Directed by Pirjo Honkasalo.
Starring Johannes Brotherus, Jari Virman, Anneli Karppinen, Alex Anton and Iida Kuningas.


SYNOPSIS:

A fourteen-year-old boy in a stifling Helsinki slum takes some unwise life lessons from his soon-to-be-incarcerated older brother.


Ostensibly about 14-year-old Simo (Johannes Brotherus) and his quest for self-discovery in the drudgery of his Helsinki home, as well as Simo’s relationship with his soon-to-be jailbird brother Ilkka (Jari Virman), Pirjo Honkasalo’s Concrete Night aims for hard-hitting.

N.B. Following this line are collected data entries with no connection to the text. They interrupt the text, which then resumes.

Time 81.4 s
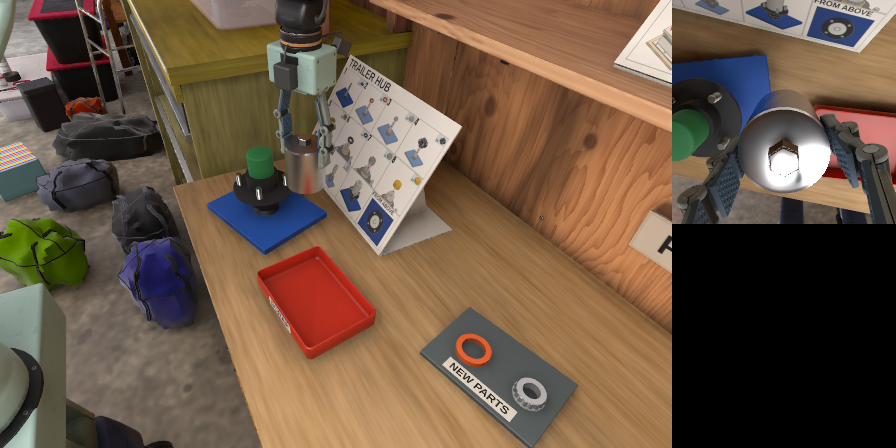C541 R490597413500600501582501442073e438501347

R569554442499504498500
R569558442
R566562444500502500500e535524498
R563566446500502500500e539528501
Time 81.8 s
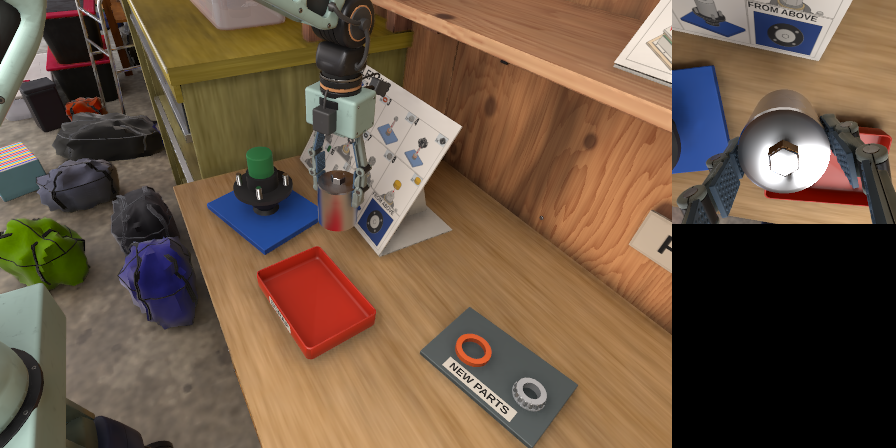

But as the drama makes a dull thud rather than the impact one should expect from such subject matter, Honkasalo’s feature is disappointingly unremarkable.

The decision to shoot Concrete Night in starkly contrasted black and white is a mysterious one, only lending the film an unreality to offset the grittiness the story strives for. It leaves the film resembling the comic book styling of Sin City, when it seems to want to be a slice of grim realism. Visuals should complement the movie, but not become it; which is to say Concrete Night is big on style but low on much substance.

The leads are like ciphers, with nary a sense of the brotherly bond that apparently binds them together. Brotherus and Virman don’t really make the grade as cinematic actors, either, though admittedly they have little to work with, handed half-sketched figures as characters. Brotherus is the uninteresting star of his own coming of age story, but he doesn’t even have the charismatic best friend or the boo-hiss bully to keep things interesting.

The film does contain some elements of intrigue. Simo’s flights of fantasy, exploited not nearly enough, give us a mesmerising opening sequence. And a scene in which Simo imagines dropping a bomb from a Ferris wheel onto the crowds below is even more startling, hinting at the ugliness of his mind, of his isolation from and growing hatred of others. Homoerotic undertones suggest a more confused mind still, as Simo looks on his possibly gay neighbour with disgust, calling him “that poof,” but later accepting an invitation up to the man’s flat.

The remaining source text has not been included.